The other big gainer for water takeoff performance is having enough thrust to quickly transition from displacement to planing. And having a low planing speed. Hydroplane racing boats are enormously powerful and can leap up “onto the step” in a boat length or two. That’d be a real desirable feature for any seaplane fighter.
If I had to do it today I’d cheat and make it based off the F-35B. Which can lift off at ~100 knots. And has lots of excess power.
I’ve heard somewhere that glass-smooth water is not ideal for float planes; that a perfectly smooth surface creates a suction that holds the planing float on the water. A little bit of roughness introduces air bubbles between the float and the water. After a night at a remote lake in the wilderness, bush pilots would circle around on the surface to generate some waves before trying to take off.

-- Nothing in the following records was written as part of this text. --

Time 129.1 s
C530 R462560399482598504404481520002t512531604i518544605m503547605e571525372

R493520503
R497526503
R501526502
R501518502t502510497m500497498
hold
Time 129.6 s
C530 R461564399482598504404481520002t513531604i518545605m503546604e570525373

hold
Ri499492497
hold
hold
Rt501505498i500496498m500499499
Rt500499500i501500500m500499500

As for a Sea Dart II, I don’t know what 21st-Century designers would come up with. With the current state of the art in materials, aerodynamics, and hydrodynamics, it would be interesting to see them try. Totally impractical, but interesting.

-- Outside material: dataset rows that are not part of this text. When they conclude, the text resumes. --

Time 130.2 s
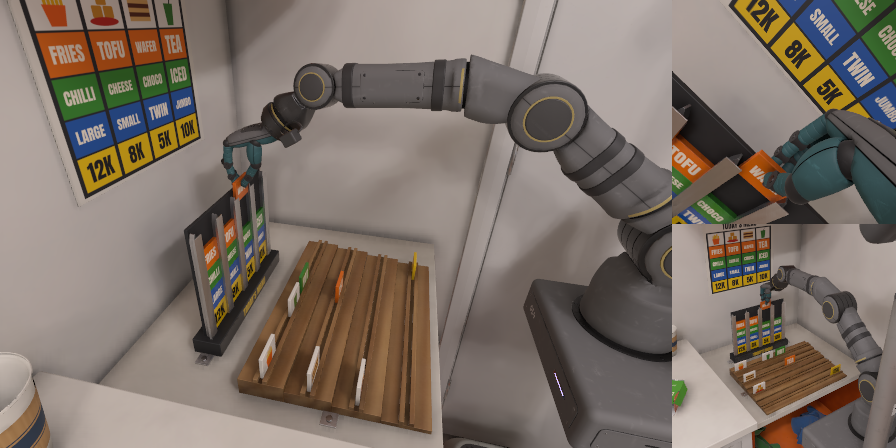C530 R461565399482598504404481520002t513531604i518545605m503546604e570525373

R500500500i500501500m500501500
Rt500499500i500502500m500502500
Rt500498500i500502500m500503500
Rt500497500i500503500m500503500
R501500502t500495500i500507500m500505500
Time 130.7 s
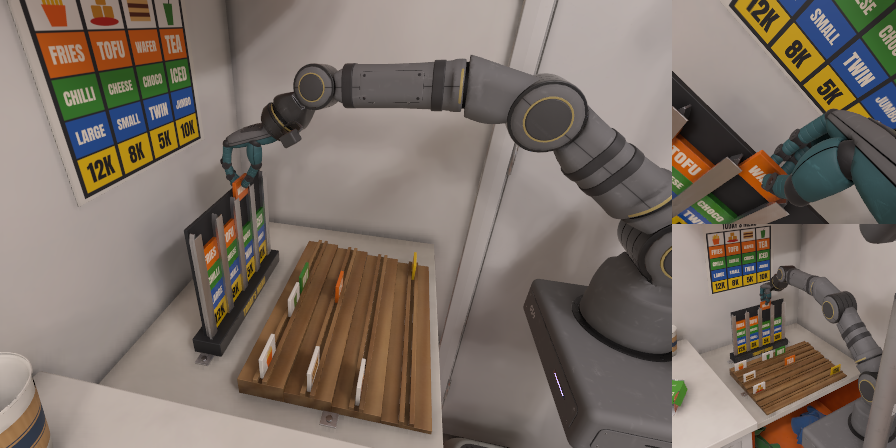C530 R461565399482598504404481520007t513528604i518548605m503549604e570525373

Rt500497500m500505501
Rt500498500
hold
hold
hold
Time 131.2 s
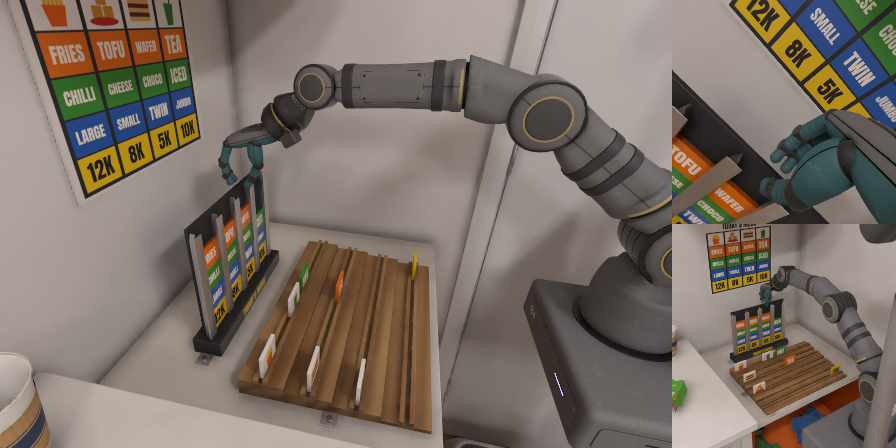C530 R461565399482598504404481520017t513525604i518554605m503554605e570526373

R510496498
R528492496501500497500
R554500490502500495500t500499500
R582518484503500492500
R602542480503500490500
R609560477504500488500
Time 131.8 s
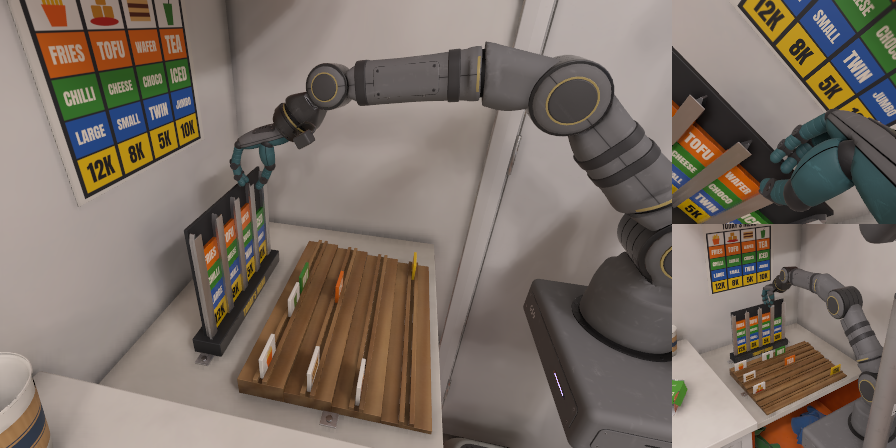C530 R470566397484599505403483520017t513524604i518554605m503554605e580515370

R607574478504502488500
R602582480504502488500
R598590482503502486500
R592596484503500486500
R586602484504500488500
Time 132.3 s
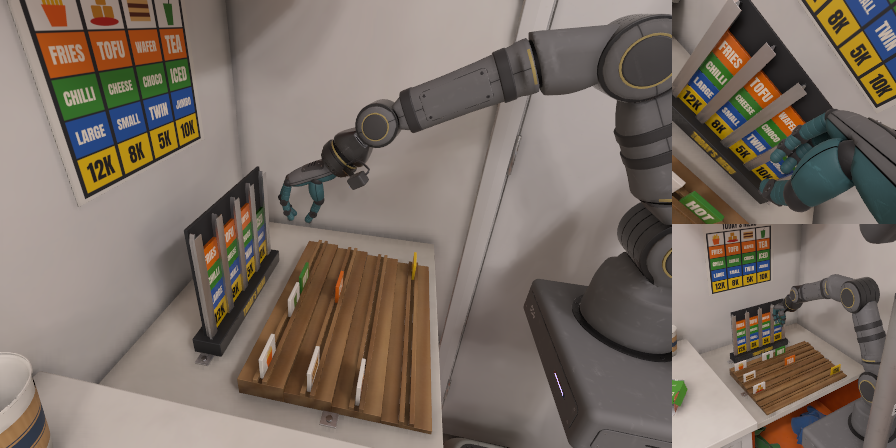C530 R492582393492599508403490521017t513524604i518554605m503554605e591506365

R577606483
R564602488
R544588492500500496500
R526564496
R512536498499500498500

When I started reading about aviation history, I thought it was odd that the fastest planes in the world between the world wars were seaplanes. That’s a lot of extra weight and drag to carry. Then I learned the explanation. Those planes were optimized for top speed, with small wings and high-pitch propellors. They needed miles to reach takeoff speed, and there weren’t miles-long runways anywhere except water.
I just drove past one last night; I guess I know where we’re going when you come for a visit. ![]()
Why not a Harrier float plane?
Could do too. Due to it being a true VTOL, it’s arguably a better baseline design to start from than the STOVL F-35B.
But …
The Brits have long ago parked their various Harriers. Like a decade-plus ago. The US parked their last McDonnell Douglas Harrier variants last year after a decades-long drawdown. Some other countries did, and may still do, operate a couple of them each. FYI, the 4 wiki articles on Harriers are a jumbled mess of conflicting info, especially as to operators past & present. As befits the rather confusing heritage of the machine.
I decided to go with something still flying, not a museum piece. Nothing more to it.
Late add / edit.
But …
The Sea Dart was intended to be supersonic. And was … barely. Had they continued development to production they’d probably have gotten it to fly supersonically routinely. The F-35B is also supersonic.
The Harrier is/was not.
Always good to have a helpful king around:
I’m surprised the Pope flies commercial. I would have thought the Vatican had a fleet of planes or at least chartered them.
I’m guessing it’s part of the “stay humble” persona messaging, perhaps most clearly shown by the former Pope Francis.
Depends on the flight. Many other non-superpower, non-filthy-rich world leaders similarly will either block out a cabin in a scheduled flight, or charter a plane from an airline that already operates between the destinations (to ease logistics). The generalized collapse/consolidation of “flag carriers” has also affected this.
An F/A-18 out of MCAS Miramar crashed at Rimrock Lake, WA (about 85 miles SE of Seattle, according to Google Earth). The pilot ejected.